Depth / Span / Fastest possible parallel

Execution with unlimited number of processors.

Number of operation in heaviest path from input to output node:

$\small T_\infin(n) = \sum_{i \in \text{heaviest path}}W_i(n)$

in a good DAG, it shouldn’t be a constant fraction of $\small W(n)$

Therefore:

$\small \text{Tpar}(p,n) \geq T_\infin(n)$

Lower bounds

Work law $\small \text{Tpar}(p,n) \geq \text{Wpar}(n)/p \geq \text{Tseq}(n)/p$

Depth law $\small \text{Tpar}(p,n) \geq T_\infin(n)$

Max speedup $\small \text{Wpar}(n)/ T_\infin(n)$ - also called paralellism

$\small S_p(n) = \text{Tseq}(n)/\text{Tpar}(p,n) ≤ \text{Tseq}(n)/T_∞(n) ≤ \text{Wpar}(n)/T_∞(n)$

Independence

when there is no path from $\small t_i$ to $\small t_j$ and vice versa.

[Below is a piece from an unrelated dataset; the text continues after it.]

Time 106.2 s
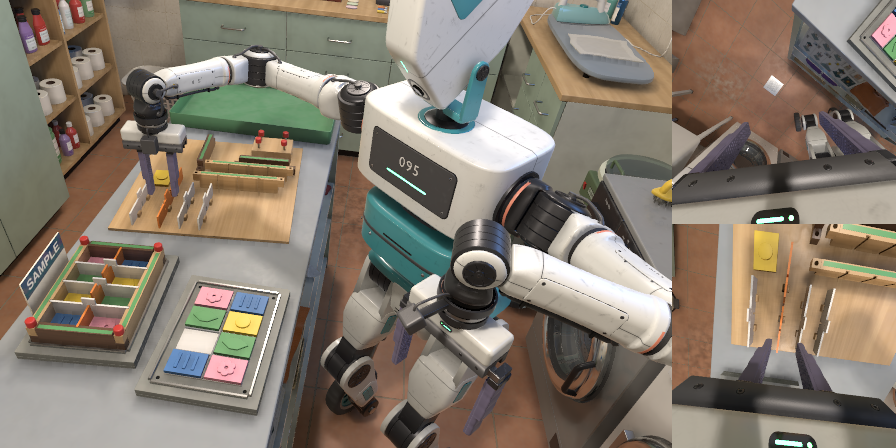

can be executed in parallel.

Execution (= topological order)

Repeat until all tasks are executed:

Pick a task that is ready (no incoming edges / dependencies)

Execute task by some processor

Remove edges to all its children (successor tasks become available “ready nodes”)
“Ready nodes” can be executed on available processors.

Remove task

Best possible execution time

$\small \text{W}(n)/ p$

therefore $\small \text{Tpar}(p,n) \geq \text{Wpar}(n)/p \geq \text{Tseq}(n)/p$

DAG Design guidelines

“work-depth analysis” gives more informative upper-bounds on speedups than naive Amdahls’ law:

Look at “critical path” instead of just “sequential fraction”.
Design for light critical path $\small T_\infin$ compared to total work $\small W$ .

Find ways to specify good DAGs by:
$\small \text{Wpar} = \text{Tseq}$
using small $\small T_\infin$

Find efficient way to schedule DAG nodes:
num of parallel steps $\small \approx \max(W(n)/p,~T_\infin)$

Scheduling Work-DAGs

Scheduling

= Finding ready task $\small t_i$ to assign to a processor $\small k \in [0;~p-1]$ at start time $\small s_j$ .

respect dependencies don’t start tasks predecessors have been completed

respect processors only assign one task to a processor at a time

Scheduling problem (NP-Hard)

finding the optimal schedule for some optimization criteria

ie. minimum completion time of last task

Scheduling on a single processor

Execute in topological order

Special cases

Fork-join parallelism (OpenMP programming model)

sequential control flow

fork spawning new parallel tasks

join joining back to sequential control flow

Linear pipeline

$\small d$ pipeline depth (number of stages)

$\small m$ iterations

Greedy DAG scheduling

Greedy DAG scheduler

Goal = Assigning as many tasks as possible to available processors.

“Complete step” = at least $\small p$ tasks are ready or being executed (otherwise called incomplete ).

Theorem

Greedy DAG scheduler executes with work $\small W$ and depth $\small T_\infin$ in:

$\small \text{Tpar}(p,n) \leq W / p + T_\infin$ time steps

Based on the other laws:

$\small \text{Tpar}(p,n) \leq W / p + T_\infin \leq 2 \cdot \max(W / p, T_\infin )$

Work law: $\small \text{Tpar}(p,n) \geq W/n$

Depth law: $\small \text{Tpar}(p,n) \geq T_\infin(n)$

Achieved $\small \text{Tpar}(p,n)$ is therefore usually within a factor of $\small 2$ from the optimal schedule (with minimal time as optimization criteria).